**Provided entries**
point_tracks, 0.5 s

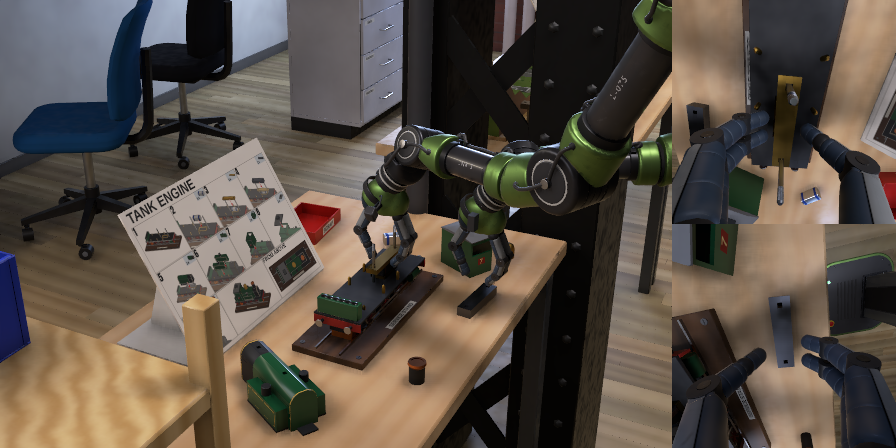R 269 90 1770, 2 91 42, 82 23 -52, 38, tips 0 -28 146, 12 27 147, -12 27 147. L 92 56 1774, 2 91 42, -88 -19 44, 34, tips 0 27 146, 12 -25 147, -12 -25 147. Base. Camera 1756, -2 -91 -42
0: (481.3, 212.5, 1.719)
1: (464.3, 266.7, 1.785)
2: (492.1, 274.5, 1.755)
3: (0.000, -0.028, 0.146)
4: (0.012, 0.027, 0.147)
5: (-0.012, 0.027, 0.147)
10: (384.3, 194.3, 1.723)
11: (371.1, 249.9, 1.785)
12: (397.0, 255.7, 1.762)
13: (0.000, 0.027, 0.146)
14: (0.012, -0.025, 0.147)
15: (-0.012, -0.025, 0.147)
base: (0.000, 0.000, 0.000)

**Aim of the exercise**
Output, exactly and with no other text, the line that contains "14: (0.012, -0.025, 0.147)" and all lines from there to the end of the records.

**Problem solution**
14: (0.012, -0.025, 0.147)
15: (-0.012, -0.025, 0.147)
base: (0.000, 0.000, 0.000)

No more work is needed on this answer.